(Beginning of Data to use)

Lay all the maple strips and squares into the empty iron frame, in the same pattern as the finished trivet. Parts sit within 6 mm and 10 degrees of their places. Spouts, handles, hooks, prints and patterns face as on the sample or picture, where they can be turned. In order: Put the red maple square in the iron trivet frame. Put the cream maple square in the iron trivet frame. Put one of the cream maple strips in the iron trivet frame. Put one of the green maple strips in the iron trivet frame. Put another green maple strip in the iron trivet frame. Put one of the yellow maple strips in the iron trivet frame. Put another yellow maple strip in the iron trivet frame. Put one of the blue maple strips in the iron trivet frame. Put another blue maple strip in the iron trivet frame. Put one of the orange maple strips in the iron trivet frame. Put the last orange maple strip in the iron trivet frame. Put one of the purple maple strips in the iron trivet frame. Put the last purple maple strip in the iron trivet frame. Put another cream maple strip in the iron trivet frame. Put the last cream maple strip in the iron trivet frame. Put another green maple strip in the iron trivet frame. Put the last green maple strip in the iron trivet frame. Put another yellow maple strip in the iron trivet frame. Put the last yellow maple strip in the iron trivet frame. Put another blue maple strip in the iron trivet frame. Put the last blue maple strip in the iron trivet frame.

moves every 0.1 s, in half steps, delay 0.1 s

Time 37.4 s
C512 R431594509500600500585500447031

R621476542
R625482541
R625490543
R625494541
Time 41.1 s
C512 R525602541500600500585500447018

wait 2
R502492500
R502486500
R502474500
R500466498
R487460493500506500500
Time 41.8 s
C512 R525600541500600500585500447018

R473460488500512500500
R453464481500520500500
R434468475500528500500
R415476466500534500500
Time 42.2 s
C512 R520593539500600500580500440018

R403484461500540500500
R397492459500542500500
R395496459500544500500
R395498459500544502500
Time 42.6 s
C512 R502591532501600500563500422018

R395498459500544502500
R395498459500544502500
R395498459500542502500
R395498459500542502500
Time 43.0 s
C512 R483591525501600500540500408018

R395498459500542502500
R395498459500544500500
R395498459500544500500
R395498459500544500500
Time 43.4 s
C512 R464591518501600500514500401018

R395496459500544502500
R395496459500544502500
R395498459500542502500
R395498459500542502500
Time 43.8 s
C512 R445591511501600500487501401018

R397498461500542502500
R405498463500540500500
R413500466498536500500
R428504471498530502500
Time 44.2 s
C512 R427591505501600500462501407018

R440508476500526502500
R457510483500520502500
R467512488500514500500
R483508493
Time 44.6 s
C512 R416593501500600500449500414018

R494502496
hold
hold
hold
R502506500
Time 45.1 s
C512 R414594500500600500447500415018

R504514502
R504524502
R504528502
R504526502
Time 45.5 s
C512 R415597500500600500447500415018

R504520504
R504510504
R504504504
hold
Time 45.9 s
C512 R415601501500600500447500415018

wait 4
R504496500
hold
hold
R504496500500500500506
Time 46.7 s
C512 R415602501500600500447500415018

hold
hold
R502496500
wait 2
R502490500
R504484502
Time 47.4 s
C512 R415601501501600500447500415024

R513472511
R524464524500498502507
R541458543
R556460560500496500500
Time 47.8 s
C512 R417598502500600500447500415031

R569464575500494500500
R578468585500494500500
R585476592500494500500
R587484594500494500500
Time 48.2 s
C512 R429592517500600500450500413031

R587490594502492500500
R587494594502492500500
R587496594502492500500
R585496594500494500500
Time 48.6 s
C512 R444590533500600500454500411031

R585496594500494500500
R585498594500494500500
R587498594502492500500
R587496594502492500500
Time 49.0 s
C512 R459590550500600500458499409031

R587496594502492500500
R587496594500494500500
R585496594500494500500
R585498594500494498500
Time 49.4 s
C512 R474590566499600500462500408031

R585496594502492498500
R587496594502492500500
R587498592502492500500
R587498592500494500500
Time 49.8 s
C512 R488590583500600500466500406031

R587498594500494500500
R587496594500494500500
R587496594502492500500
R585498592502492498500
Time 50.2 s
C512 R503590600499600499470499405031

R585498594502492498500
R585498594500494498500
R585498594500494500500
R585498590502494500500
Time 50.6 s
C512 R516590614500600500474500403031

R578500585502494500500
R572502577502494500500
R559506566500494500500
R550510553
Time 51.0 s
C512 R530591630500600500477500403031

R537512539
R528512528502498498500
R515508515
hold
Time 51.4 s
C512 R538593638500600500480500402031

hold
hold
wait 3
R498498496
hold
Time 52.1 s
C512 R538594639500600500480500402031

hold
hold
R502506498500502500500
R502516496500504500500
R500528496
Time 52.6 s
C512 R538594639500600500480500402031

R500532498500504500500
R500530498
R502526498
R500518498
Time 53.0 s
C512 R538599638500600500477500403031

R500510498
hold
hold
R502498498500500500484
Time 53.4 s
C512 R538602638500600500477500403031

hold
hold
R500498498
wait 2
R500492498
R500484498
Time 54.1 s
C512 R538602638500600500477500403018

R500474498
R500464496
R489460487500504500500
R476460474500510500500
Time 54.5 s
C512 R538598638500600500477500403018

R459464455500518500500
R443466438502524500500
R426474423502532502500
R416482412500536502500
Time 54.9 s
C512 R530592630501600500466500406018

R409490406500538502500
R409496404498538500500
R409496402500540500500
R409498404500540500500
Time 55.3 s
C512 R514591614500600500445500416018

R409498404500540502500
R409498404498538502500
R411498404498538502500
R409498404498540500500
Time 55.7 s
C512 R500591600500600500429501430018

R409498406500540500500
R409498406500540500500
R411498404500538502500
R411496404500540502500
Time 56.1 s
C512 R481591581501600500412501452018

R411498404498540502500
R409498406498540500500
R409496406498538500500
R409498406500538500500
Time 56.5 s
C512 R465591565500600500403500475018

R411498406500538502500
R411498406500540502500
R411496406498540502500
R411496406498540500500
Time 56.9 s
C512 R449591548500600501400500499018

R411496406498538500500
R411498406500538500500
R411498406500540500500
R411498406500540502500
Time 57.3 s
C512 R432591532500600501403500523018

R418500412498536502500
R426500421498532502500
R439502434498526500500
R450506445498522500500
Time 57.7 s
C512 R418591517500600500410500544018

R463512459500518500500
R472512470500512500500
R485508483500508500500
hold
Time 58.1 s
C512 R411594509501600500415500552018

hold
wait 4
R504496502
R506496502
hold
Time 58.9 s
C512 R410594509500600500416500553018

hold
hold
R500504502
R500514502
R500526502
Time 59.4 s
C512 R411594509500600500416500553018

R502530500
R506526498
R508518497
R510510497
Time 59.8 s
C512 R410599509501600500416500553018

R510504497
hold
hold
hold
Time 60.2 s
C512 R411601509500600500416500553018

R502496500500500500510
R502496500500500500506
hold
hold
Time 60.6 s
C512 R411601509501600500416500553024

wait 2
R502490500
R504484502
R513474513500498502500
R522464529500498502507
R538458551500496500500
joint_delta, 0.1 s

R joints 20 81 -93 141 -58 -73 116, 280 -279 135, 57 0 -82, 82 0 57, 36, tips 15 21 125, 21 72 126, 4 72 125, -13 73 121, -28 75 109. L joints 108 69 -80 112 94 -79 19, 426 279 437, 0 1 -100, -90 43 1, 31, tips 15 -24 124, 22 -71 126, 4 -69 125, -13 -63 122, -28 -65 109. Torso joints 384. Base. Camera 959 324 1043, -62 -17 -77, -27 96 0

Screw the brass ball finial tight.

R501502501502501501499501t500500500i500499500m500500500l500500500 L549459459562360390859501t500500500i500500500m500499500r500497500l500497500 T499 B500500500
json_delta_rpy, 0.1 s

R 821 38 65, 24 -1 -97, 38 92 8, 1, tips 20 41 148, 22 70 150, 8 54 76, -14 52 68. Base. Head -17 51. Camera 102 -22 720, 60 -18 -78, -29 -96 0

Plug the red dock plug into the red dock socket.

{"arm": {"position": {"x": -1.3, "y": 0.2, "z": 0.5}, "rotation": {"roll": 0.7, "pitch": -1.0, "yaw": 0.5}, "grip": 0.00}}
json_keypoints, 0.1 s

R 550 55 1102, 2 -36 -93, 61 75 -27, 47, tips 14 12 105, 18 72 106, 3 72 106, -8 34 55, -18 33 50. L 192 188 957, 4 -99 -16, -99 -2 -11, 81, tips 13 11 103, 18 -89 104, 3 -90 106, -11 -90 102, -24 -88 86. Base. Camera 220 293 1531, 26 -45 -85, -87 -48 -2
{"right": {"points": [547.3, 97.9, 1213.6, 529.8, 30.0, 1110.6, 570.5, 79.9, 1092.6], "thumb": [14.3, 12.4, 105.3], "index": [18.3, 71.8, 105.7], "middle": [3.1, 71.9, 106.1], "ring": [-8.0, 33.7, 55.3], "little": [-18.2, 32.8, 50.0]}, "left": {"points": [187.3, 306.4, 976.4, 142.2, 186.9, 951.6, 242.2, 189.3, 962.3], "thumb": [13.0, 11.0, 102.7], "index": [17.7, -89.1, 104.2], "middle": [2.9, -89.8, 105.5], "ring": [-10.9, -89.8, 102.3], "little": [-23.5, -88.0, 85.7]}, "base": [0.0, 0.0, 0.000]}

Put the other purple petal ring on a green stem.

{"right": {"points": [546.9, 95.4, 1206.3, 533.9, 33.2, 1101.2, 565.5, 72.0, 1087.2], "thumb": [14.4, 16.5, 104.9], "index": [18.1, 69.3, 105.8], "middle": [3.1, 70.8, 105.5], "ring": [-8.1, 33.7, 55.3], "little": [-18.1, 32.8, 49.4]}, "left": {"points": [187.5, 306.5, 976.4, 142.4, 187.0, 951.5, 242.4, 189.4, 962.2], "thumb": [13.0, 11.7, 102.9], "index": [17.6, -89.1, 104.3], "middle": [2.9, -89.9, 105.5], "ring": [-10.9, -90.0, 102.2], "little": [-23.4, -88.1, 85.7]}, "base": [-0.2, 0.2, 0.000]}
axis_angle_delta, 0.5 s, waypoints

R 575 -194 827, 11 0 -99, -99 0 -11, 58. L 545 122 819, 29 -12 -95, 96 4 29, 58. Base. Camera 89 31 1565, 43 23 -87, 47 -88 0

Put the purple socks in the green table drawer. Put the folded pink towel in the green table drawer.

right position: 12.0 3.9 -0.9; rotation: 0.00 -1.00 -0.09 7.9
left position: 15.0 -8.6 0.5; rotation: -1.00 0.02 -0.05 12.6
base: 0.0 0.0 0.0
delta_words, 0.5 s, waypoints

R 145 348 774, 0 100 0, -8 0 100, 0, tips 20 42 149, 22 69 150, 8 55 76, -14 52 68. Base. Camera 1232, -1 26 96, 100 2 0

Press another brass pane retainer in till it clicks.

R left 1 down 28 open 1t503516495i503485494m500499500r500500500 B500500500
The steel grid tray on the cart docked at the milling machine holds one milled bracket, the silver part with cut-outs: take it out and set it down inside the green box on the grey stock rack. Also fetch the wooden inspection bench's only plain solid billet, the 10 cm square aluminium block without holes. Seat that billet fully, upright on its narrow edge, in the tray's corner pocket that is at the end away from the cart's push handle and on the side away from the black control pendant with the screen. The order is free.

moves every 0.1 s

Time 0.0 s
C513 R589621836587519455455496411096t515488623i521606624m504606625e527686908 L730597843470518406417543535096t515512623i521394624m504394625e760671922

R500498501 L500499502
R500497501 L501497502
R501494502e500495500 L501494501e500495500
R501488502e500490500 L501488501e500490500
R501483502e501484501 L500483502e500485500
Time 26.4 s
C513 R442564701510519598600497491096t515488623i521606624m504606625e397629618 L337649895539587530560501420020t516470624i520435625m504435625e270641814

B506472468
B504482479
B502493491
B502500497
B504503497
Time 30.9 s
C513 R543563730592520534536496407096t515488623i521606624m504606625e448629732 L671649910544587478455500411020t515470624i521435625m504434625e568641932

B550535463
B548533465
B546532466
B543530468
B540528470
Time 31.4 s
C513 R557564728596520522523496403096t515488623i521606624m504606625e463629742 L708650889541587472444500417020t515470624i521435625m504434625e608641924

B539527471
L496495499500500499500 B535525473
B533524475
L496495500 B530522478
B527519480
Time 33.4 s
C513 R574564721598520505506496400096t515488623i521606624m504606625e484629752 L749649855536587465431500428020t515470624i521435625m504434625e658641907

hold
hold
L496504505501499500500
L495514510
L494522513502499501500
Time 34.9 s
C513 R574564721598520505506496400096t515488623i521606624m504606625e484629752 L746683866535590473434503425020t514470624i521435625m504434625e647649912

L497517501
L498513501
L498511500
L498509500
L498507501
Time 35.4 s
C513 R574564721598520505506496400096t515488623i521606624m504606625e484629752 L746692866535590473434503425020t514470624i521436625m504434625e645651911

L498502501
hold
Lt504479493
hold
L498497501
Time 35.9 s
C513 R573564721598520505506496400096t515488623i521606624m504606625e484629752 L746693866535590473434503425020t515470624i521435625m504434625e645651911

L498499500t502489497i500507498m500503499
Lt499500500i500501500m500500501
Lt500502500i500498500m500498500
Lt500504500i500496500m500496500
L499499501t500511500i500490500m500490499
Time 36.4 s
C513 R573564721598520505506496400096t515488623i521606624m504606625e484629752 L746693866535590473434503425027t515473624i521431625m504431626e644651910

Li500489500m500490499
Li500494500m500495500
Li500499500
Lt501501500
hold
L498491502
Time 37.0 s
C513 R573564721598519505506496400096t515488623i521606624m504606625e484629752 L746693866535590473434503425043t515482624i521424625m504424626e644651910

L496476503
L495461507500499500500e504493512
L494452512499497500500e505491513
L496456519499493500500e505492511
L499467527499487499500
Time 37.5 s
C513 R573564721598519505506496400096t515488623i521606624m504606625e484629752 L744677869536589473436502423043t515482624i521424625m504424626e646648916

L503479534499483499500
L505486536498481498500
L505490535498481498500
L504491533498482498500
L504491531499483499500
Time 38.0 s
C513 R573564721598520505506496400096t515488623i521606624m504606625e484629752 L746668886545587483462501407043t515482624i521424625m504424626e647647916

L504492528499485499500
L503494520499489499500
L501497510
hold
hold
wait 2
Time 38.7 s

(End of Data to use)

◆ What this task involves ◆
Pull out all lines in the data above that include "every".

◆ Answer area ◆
moves every 0.1 s, in half steps, delay 0.1 s
moves every 0.1 s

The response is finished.